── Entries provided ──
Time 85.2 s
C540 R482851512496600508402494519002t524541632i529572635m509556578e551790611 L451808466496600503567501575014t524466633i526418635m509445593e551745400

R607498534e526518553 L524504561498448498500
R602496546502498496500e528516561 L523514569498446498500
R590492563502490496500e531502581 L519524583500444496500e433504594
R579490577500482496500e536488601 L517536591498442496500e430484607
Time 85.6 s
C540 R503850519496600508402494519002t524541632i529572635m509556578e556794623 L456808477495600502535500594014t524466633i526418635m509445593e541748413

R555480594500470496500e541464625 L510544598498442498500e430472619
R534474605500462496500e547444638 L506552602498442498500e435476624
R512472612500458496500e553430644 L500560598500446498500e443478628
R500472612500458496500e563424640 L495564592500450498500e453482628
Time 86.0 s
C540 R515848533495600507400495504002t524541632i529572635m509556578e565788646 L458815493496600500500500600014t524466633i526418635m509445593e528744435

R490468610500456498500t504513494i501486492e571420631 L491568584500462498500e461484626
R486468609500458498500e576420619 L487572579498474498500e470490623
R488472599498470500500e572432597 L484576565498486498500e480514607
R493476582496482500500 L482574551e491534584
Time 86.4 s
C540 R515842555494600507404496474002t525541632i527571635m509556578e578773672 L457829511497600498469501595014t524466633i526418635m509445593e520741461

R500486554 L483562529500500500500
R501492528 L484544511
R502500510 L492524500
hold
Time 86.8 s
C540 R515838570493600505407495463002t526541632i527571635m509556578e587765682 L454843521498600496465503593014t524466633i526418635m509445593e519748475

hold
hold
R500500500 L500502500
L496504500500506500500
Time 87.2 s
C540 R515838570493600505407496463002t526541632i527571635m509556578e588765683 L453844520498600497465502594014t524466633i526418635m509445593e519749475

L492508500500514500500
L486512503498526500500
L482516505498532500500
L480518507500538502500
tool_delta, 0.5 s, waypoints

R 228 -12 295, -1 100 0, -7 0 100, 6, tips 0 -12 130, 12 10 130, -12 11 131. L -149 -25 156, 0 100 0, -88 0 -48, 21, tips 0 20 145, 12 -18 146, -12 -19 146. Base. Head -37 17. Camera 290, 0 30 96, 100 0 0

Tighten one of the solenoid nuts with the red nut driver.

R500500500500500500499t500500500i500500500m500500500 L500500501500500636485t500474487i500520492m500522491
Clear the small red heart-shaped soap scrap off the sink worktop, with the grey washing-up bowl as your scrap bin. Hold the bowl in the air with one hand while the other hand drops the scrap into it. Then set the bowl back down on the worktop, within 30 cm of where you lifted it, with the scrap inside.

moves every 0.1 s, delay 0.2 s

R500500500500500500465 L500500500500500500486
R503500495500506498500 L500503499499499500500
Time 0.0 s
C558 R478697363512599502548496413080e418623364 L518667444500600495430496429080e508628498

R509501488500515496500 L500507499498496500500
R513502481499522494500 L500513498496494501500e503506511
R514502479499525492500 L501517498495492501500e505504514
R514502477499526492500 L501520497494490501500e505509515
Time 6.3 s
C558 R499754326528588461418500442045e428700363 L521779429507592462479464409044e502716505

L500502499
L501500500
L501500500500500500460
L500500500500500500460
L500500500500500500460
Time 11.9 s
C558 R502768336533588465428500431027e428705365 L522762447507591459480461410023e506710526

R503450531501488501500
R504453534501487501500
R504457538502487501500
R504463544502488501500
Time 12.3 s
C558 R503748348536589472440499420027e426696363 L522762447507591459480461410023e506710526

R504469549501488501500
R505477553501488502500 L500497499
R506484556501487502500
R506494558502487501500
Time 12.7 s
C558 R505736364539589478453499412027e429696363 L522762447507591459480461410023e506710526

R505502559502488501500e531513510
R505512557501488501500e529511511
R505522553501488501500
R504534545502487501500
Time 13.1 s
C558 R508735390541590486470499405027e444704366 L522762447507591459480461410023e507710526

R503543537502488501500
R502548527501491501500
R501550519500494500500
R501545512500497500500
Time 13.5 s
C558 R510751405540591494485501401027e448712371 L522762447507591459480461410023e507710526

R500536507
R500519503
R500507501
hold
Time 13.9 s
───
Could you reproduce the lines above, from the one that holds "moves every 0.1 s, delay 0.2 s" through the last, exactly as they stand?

moves every 0.1 s, delay 0.2 s

R500500500500500500465 L500500500500500500486
R503500495500506498500 L500503499499499500500
Time 0.0 s
C558 R478697363512599502548496413080e418623364 L518667444500600495430496429080e508628498

R509501488500515496500 L500507499498496500500
R513502481499522494500 L500513498496494501500e503506511
R514502479499525492500 L501517498495492501500e505504514
R514502477499526492500 L501520497494490501500e505509515
Time 6.3 s
C558 R499754326528588461418500442045e428700363 L521779429507592462479464409044e502716505

L500502499
L501500500
L501500500500500500460
L500500500500500500460
L500500500500500500460
Time 11.9 s
C558 R502768336533588465428500431027e428705365 L522762447507591459480461410023e506710526

R503450531501488501500
R504453534501487501500
R504457538502487501500
R504463544502488501500
Time 12.3 s
C558 R503748348536589472440499420027e426696363 L522762447507591459480461410023e506710526

R504469549501488501500
R505477553501488502500 L500497499
R506484556501487502500
R506494558502487501500
Time 12.7 s
C558 R505736364539589478453499412027e429696363 L522762447507591459480461410023e506710526

R505502559502488501500e531513510
R505512557501488501500e529511511
R505522553501488501500
R504534545502487501500
Time 13.1 s
C558 R508735390541590486470499405027e444704366 L522762447507591459480461410023e507710526

R503543537502488501500
R502548527501491501500
R501550519500494500500
R501545512500497500500
Time 13.5 s
C558 R510751405540591494485501401027e448712371 L522762447507591459480461410023e507710526

R500536507
R500519503
R500507501
hold
Time 13.9 s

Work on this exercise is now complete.